Unions are not only powerful but incredibly useful right? Wrong.
While some glorify and romanticise the woebegone days of the MUA, it's likely that if you belong to Gen Y unions are little more than a quaint idea. Having worked in random cafes and restaurants on and off since I was 16 (I'm now 26), I've had my fair share of crappy experiences, the unions may have been able to help, but info seems hard to access, expensive and complicated. In a perfect world, these are some of my union fantasies:
1. You boss cops a feel when you're behind the bar trying to dry glasses - you tell the union, they give your boss a ball-numbing wedgy and find you a new job.
2. You haven't been paid for three weeks, you send a txty to your union they come straight over, walk up to the till, take out your cash and stamp on your bosses foot on the way out.

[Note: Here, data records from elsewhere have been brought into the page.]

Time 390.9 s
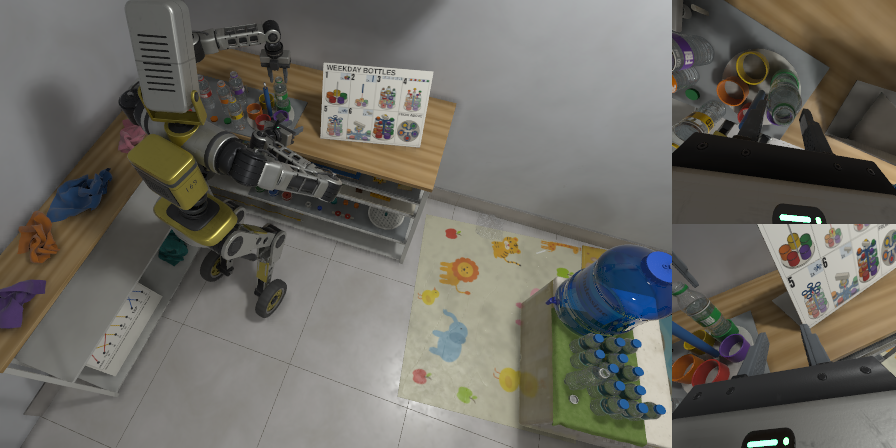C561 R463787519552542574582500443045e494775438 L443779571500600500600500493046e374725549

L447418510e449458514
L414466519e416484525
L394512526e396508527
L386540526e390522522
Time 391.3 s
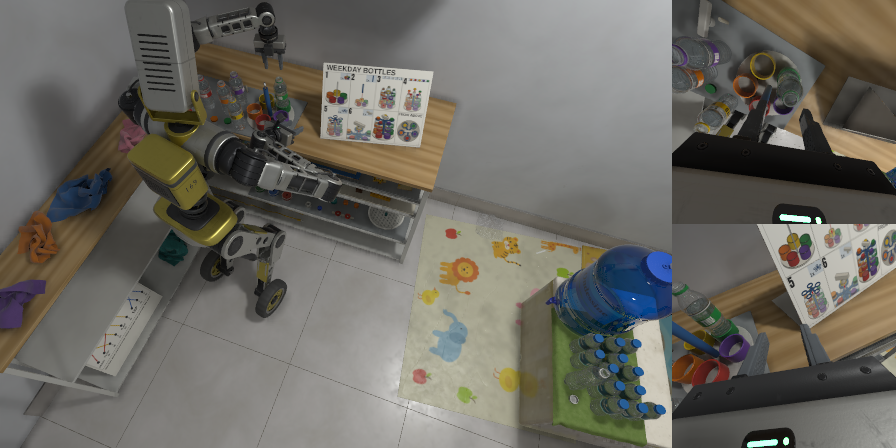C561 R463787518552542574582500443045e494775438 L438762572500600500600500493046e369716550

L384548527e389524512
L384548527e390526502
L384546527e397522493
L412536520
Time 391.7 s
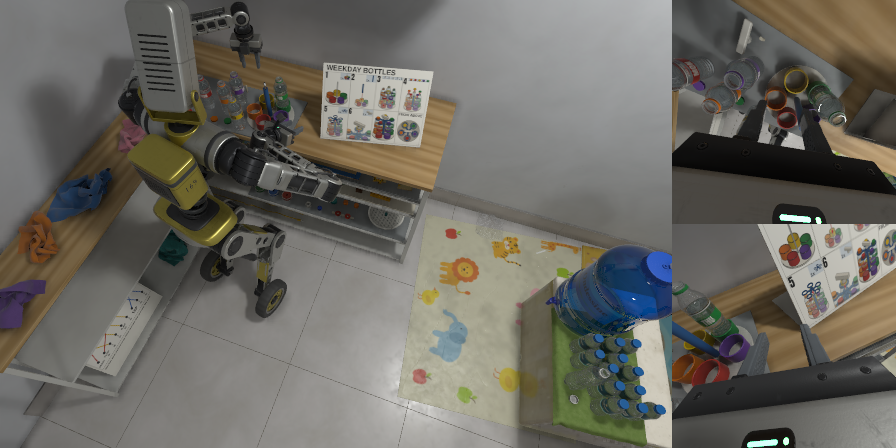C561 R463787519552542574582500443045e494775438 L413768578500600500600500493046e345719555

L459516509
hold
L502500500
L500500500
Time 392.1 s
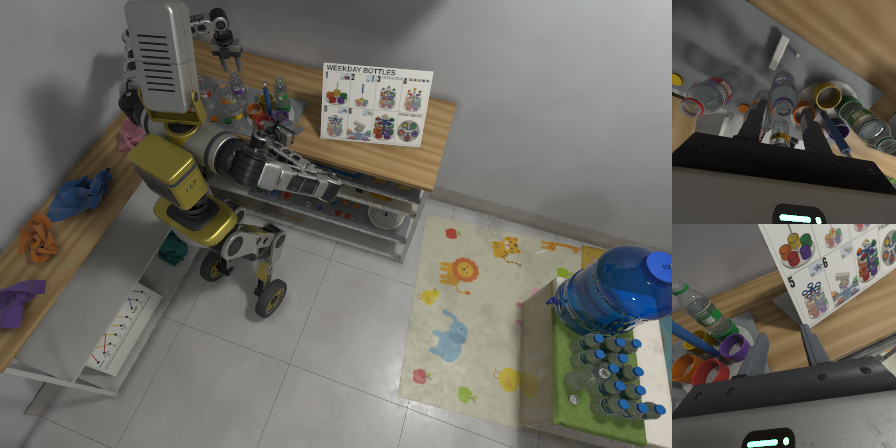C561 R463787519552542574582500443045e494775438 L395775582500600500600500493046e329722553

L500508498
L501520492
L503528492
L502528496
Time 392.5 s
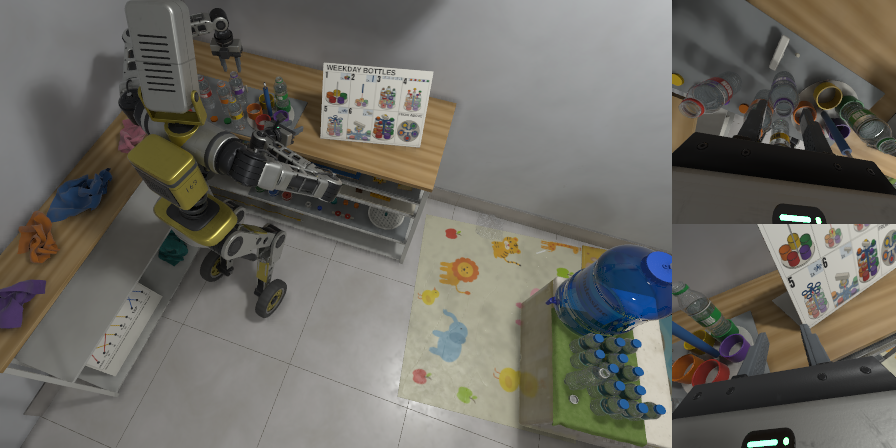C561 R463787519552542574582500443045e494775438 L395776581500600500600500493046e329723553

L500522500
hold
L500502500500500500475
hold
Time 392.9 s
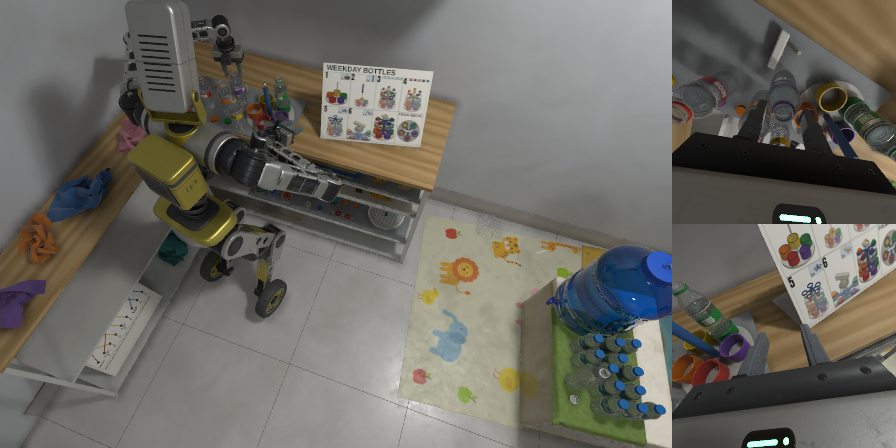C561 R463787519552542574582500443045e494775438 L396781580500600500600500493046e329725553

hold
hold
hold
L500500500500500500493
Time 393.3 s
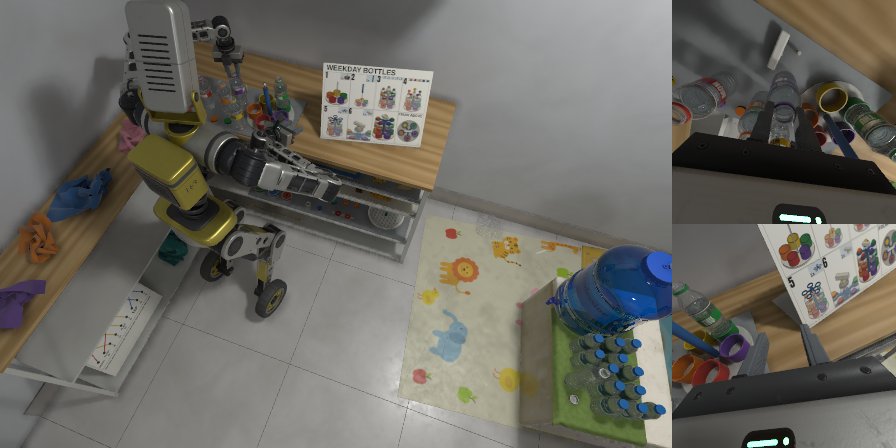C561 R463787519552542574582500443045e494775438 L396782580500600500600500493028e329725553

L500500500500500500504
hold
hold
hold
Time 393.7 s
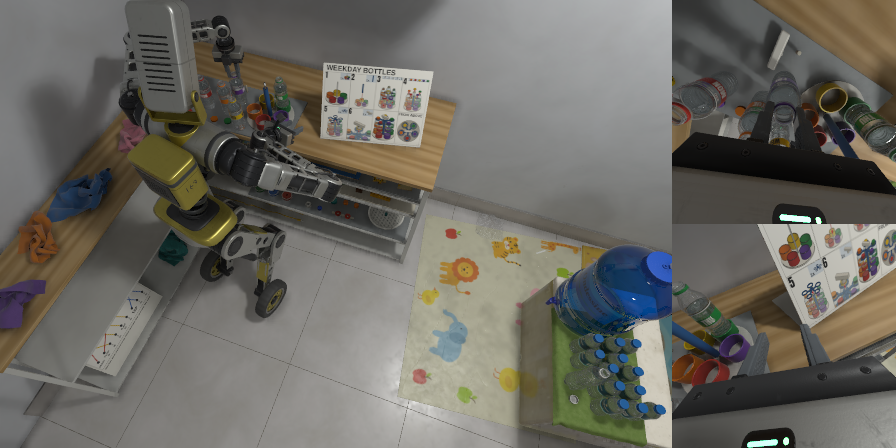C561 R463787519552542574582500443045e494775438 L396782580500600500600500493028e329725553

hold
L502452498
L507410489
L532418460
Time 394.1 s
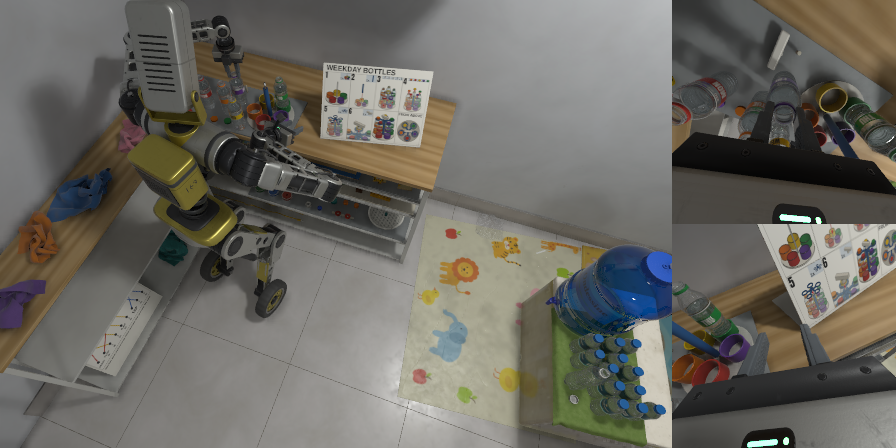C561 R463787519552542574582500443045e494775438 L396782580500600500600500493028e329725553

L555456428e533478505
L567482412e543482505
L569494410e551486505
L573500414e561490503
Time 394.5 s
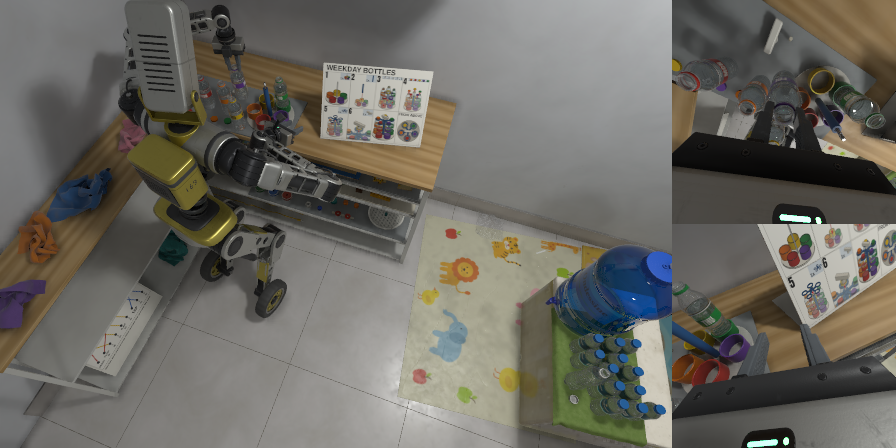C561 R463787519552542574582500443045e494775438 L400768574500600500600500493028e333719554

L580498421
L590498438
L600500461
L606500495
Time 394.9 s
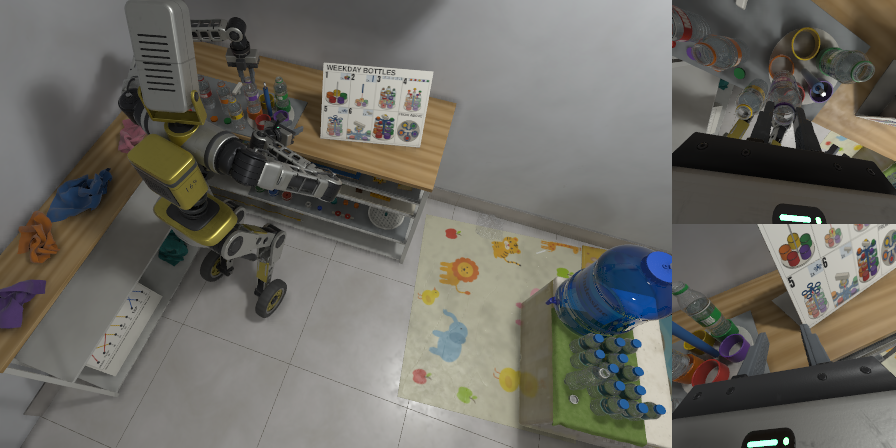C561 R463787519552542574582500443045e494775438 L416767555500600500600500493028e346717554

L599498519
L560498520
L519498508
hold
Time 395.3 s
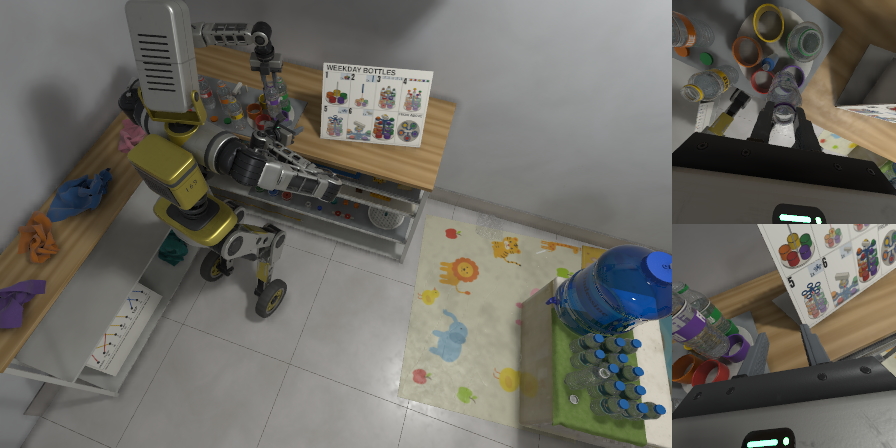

3. You're getting paid cash ($7 per hour) to supplement your meagre Centrelink income, the union is ok with this and haggles the price up to a whole $10! Not only that, but they do all of your Centrelink paperwork and make you a coffee while you wait.
It's likely that unions will never turn these fantasies into reality, but it begs a bigger question - are unions even relevant to young people?
Taking matters into their own hands, Gen Y are using social media to look after eachother and dob in crappy bosses.
This here Facebook Group, the Bad Boss Blacklist: Sydney Casual Worker Information Sharing List is well overdue and something that unions would be wise to support.
Basically, you join and get to dob-in all of the crappy bosses. Already Cinque Cafe and Wheat Cafe, the Randwick stables have had a bad wrap as have Crazy Horse - naming and shaming not only warns of where not to work, but also lets people know which businesses pay casual workers decent wages, and who don't giving them the change to boycott should they care to.
Complaints on the Bad Boss list range from pure racism, unfair cash rates and huge staff turnover to advice on what casual workers should ask before accepting a job. Though the group not without its problems (potential libel, further bullying, privacy etc.), the use of social media to protect young people from exploitation is not only relevant but entirely overdue.
So perhaps its time for unions to enter the brave new world of social media and reclaim their relevancy?